На следующий день Ферко должен был держать экзамен на тракториста. По этому случаю он разоделся во все «городское», то есть натянул брюки и выпросил у дядюшки Бицо его кожаную фуражку: чтобы у экзаменаторов даже и мысли не мелькнуло, что кандидат в трактористы — всего-навсего выездной кучер. Агроном улыбнулся, а Помози, тот прямо оторопел от изумления при виде эдакого шика.
— Ни дать, ни взять, старший механик, — заметил он. — Когда придет мой черед экзаменоваться, то попрошу я у вас, дядя Ферко, всю эту амуницию…
Однако благодушное настроение у Помози продержалось недолго: неожиданно сзади взревела автомашина, Ветерок понес, и повозка едва не опрокинулась в канаву.
— Вот те и готов экзамен! — крякнул с досадой Ферко. — Ведь тысячу раз я тебе твердил, что Ветерка надо держать в узде…
— Шофер, скотина, должен бы посигналить сначала!
— Оба вы правы, — и агроном положил конец спору, — а сейчас, Ферко, на уме у тебя должно быть только одно: что такое диффузор и рабочий ход, какова мощность трактора и какие фазы у двигателя… Ну и тому подобное. А на машине ветеринар был из соседнего хозяйства, при случае я выложу ему все, что о нем думаю.
Ну, а главным событием дня было то, что Ферко успешно сдал экзамен на тракториста и даже удостоился похвалы, что и было удостоверено письменным документом, а Ветерок на следующее же утро получил возможность почувствовать, что повод вернулся в прежние руки.
Старый Бицо на этот раз лишь чуть улыбнулся, когда агроном привез и нему Йошку.
— Вот вам еще один ученик, дядя Бицо!
— Сколько ж их там?
— Обещаю, больше не будет…
Ху давно слышит, как человек расхаживает по двору, как он кличет собаку, но всем своим видом показывает, будто приход гостей разбудил его и что побеспокоили его совсем некстати. Он топорщит перья и грозно щелкает клювом.
— Когда же, наконец, мне дадут выспаться?
— Полно тебе сердиться, — и Ферко бросает филину ворон, — ты уже сутки не ел, и думаю, мясо этих разбойников придется тебе по вкусу. Я выбрал каких помоложе.
Мацко остановился у проволочной сетки и дружелюбно колотит хвостом.

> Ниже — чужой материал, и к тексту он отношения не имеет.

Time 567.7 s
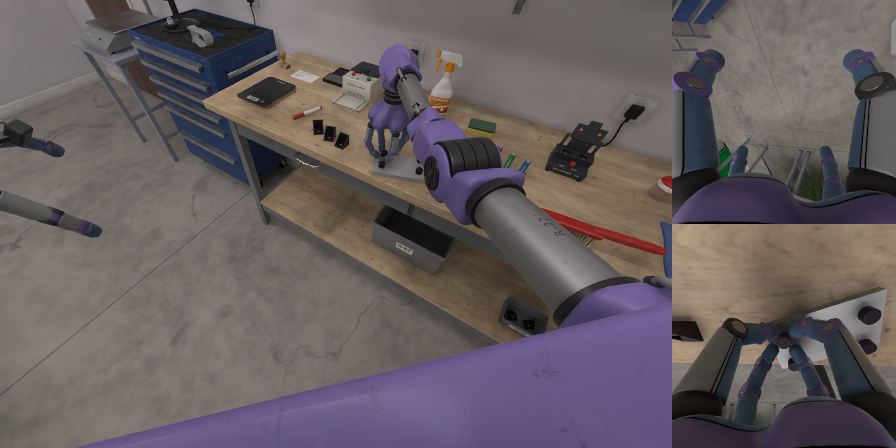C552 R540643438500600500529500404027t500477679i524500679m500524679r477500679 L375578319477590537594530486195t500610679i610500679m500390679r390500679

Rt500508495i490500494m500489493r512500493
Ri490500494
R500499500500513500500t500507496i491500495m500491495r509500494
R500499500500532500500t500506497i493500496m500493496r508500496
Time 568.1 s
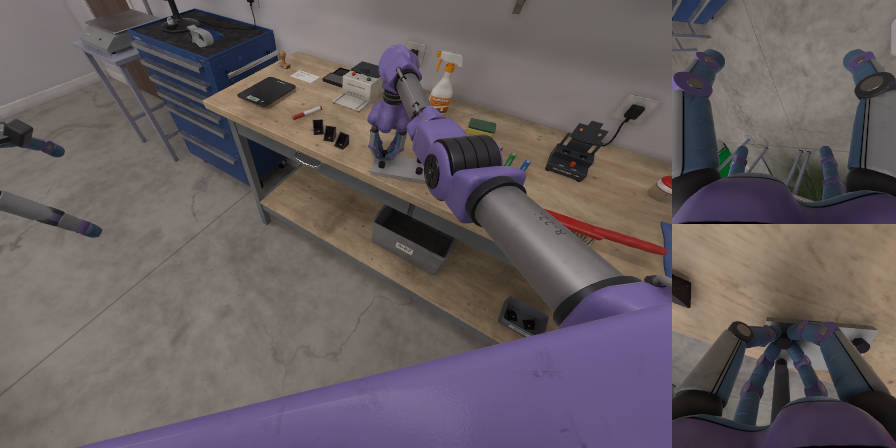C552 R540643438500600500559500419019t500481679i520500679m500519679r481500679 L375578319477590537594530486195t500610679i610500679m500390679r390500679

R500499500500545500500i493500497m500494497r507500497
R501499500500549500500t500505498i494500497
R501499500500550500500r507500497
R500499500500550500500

— Сам убедишься, Ху, — означает это виляние в переводе со звериного, — человек заботится о тебе.
— Пустите меня на волю, — вновь щелкает клювом филин, — и я сам выберу добычу по вкусу!
— Сейчас тебе принесу и водички, — говорит заботливый Ферко, приметив, что Ху, купаясь, расплескал всю воду из цементного корытца. — Стоять здесь, Мацко!

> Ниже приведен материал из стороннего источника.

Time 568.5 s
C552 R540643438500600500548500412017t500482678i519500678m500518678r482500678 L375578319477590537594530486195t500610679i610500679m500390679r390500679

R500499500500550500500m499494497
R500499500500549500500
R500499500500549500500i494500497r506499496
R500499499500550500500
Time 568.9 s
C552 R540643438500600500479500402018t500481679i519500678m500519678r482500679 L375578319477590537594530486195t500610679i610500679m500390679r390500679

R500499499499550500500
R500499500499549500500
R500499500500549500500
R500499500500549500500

И Мацко ждет, настолько-то он понимает: если человек говорит «стоять», значит, нельзя бежать вскачь за ним. Пес стоит у проволочной дверцы и знай себе почесывается.

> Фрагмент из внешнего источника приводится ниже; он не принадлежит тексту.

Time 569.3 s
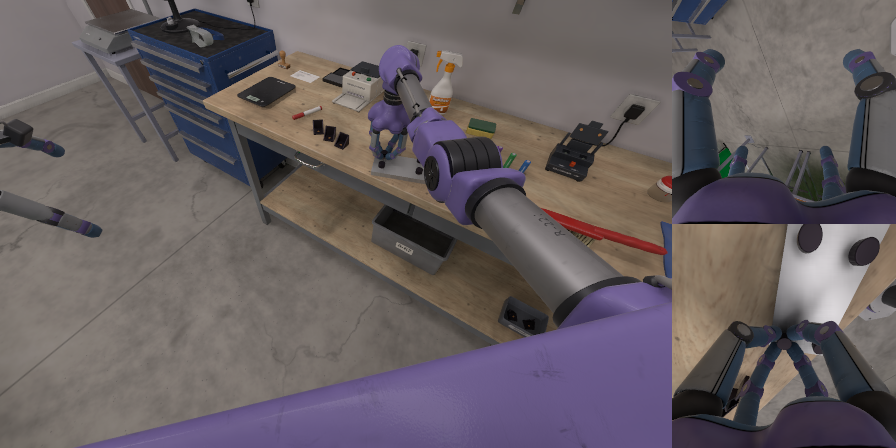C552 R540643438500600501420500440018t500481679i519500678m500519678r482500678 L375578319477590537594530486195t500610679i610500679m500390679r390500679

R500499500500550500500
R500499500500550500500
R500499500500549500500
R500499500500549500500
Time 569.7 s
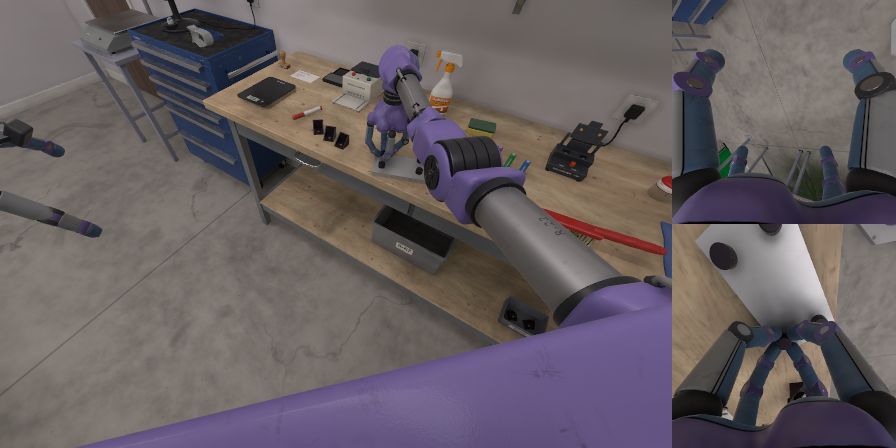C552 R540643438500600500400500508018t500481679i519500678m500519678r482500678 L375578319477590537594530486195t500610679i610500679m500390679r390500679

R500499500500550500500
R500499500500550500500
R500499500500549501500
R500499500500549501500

— Там, в конюшне, целая гора этих крикливых птиц.
— Мы охотились, — надувается важностью Ху. — Правда, это не та охота, какую мы любим, но все же охота; очень многие из вороньего племени напали на меня, а человек из куста бил их грохочущей палкой.
— Человек умеет охотиться даже издалека, — почесывается Мацко. — Как-то в одного моего приятеля вошло бешенство, а человек только издали показал на него какой-то палкой, один раз громыхнул ею, и собаке пришел конец.
— Верю, верю, — захлопал глазищами Ху, — потому что сам видел… Человек просунул эту палку в просвет куста, и вороны так и попадали, пришел им конец. Точно так же человек поступил и с ястребом, и даже убил орла, а ведь орел в два раза крупнее меня…
Тут вернулся с ведерком Ферко и наполнил водой корытце.
— Вот тебе вода! — рассуждал вслух конюх. — Хочешь купайся, а хочешь пей. Чего же тебе еще не хватает?
Ферко осмотрелся по сторонам и, убедившись, что у филина есть теперь все необходимое, повернул к дому, — конечно же, в сопровождении Мацко, который считал своим долгом проводить Ферко до двери. Но только до двери, и ни шагу дальше. На прощание пес радушно махнул хвостом, а Ферко почесал ему за ухом.